アップル、10─12月期売上高見通し下方修正 中国でのiPhone販売が不振、株価は急落
[2日 ロイター] - 米アップル<AAPL.O>は2日、年末商戦を含む第1・四半期(12月29日まで)の売上高見通しを下方修正した。ティム・クック最高経営責任者(CEO)は、中国でのiPhone販売の減速が理由だと説明した。
これを受けて株価は引け後の取引で急落し、株式市場全体に売りが広がった。
アップルは第1・四半期の売上高見通しを840億ドルとし、従来の890億─930億ドルから引き下げた。修正後の見通しはリフィニティブI/B/E/Sのアナリスト予想915億ドルも下回った。
アップル製品は、米当局者が使用禁止を検討している華為技術(ファーウェイ)など中国のメーカーと競合する。
クック氏はCNBCで、アップル製品は中国政府の標的にはなっていないとした一方、一部の消費者はアップルが米企業であることを理由にiPhoneや他のアップル製品を購入しない選択をしている可能性があると述べた。
その上で「(中国)経済の減速や、一段の景気下押し圧力になっている貿易摩擦のほうがより大きな問題だ」との見方を示した。
一方アナリストの間では、アップルの対応による影響を指摘する声も出ている。
クック氏は投資家への書簡で「主要新興国で一定の逆風を想定していたが、特にグレーターチャイナで景気がこれほど減速するとは予想していなかった」とし、「売上高の下振れ分の大半をグレーターチャイナが占めた」と明らかにした。
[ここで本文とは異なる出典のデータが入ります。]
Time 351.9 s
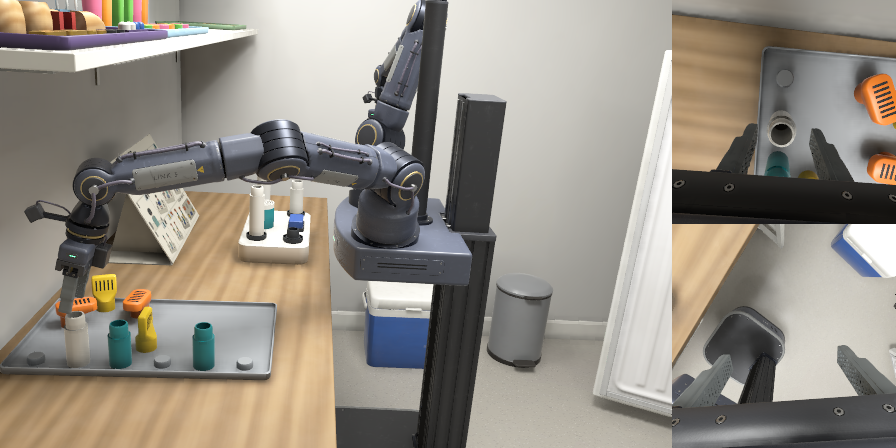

アップルが四半期決算発表前に売上高見通しを下方修正するのは2007年のiPhone発売後で初めて。
アップル株はこの日、下方修正発表前に売買が一時停止された。引け後の取引で株価は7.7%急落し、時価総額は7000億ドルを割り込んだ。S&P総合500指数先物<EScv1>も1.5%安となった。
クック氏は11月に行った第4・四半期決算発表後の電話会見で、第1・四半期の売上高見通しが市場予想を下回ったことについて、ブラジルやインド、ロシアなど新興国の成長減速を反映したと説明していたが、中国は減速が懸念される国には含まれないと述べていた。
しかしその後、米中貿易摩擦による中国経済への影響が強まり、中国人民銀行(中央銀行)系の雑誌は2日、2018年第4・四半期の成長率が6.5%を下回った可能性があると伝えた。
景気減速のリスクが高まる中でもアップルは中国で高価格戦略を継続しており、ドル高も高値要因の1つとなっている。
アトランティック・エクイティーズのアナリスト、ジェームズ・コードウェル氏はロイターに対し「投資家にとってはアップルの積極的な価格戦略が状況をどの程度悪化させたかや、長期的なiPhoneの価格設定力にどう影響するかが問題だ」と述べた。
また、キャピタル・インベストメント・カウンセルのチーフエコノミスト、ハル・エディンス氏は米中貿易摩擦による業績見通しへの影響に言及したクック氏のコメントについて、「過去1年の自社の間違いの言い訳として貿易摩擦を利用しているだけかもしれない」との見方を示した。
一方、クック氏は書簡で、ネットキャッシュが1300億ドルあることも明らかにし、キャッシュバランスをゼロにする取り組みを継続する考えを示した。
これについてガレーン・キャピタル・パートナーズのマネジングパートナー、トリップ・ミラー氏は、株価が割安となっている局面で自社株買いを拡大し、株主還元を行う可能性があると指摘した。